Os relatos são de três médicas que trabalham em sítios diferentes, mas que esta tarde de quinta-feira se juntaram a outros profissionais e representantes de associações do setor da saúde num seminário online, via Zoom, a convite da ministra da Saúde, Marta Temido. “Um SNS mais resiliente e mais próximo” foi um debate inserido numa série de outros seminários coordenados pela ministra do Estado e da Presidência, Mariana Vieira da Silva, e que pretende estimular a discussão pública sobre o Plano de Recuperação e Resiliência — o documento estratégico que plasma as reformas que devem ser feitas para sair da pandemia através de um financiamento europeu de 13,9 mil milhões de euros.

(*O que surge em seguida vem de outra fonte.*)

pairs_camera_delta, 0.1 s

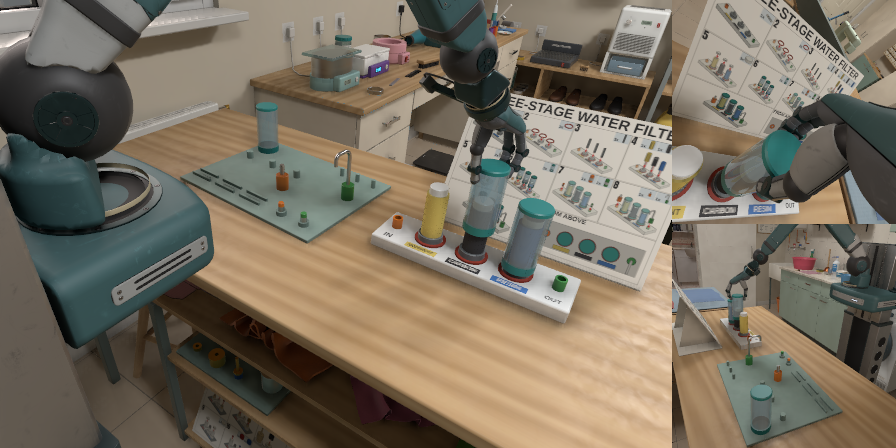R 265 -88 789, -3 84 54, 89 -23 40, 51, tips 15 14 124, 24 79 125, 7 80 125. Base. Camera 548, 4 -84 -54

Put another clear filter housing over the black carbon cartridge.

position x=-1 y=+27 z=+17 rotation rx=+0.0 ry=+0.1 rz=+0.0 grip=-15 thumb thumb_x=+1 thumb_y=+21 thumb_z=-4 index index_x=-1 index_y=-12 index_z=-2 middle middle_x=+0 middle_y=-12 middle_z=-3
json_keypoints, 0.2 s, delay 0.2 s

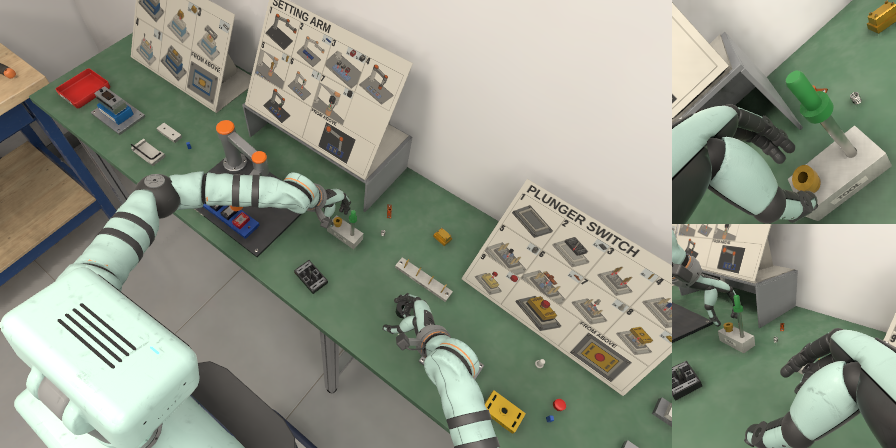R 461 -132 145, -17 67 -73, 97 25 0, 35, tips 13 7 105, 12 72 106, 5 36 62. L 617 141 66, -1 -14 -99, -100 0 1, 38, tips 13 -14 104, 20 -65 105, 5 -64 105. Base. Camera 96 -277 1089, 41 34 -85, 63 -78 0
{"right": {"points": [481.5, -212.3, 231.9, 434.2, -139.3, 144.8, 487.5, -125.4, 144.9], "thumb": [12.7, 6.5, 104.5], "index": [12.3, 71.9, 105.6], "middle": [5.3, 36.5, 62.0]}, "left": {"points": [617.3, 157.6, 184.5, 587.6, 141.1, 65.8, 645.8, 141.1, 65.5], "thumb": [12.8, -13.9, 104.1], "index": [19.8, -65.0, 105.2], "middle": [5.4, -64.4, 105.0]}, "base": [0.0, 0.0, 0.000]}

Deste valor, segundo anunciou Mariana Vieira da Silva logo no arranque do seminário, 463 milhões de euros vão destinar-se aos cuidados de saúde primários, 205 milhões de euros para a rede nacional de cuidados integrados e paliativos,  85 milhões para a conclusão da reforma da saúde mental e 196 milhões de euros para equipamentos dos hospitais do Seixal, Sintra e Lisboa. Há ainda 300 milhões de euros destinados à transição digital na saúde. Mas este dinheiro não entrará logo todo nos cofres do Estado, a sua entrada será faseada de acordo com os planos definidos para estes setores e a sua execução.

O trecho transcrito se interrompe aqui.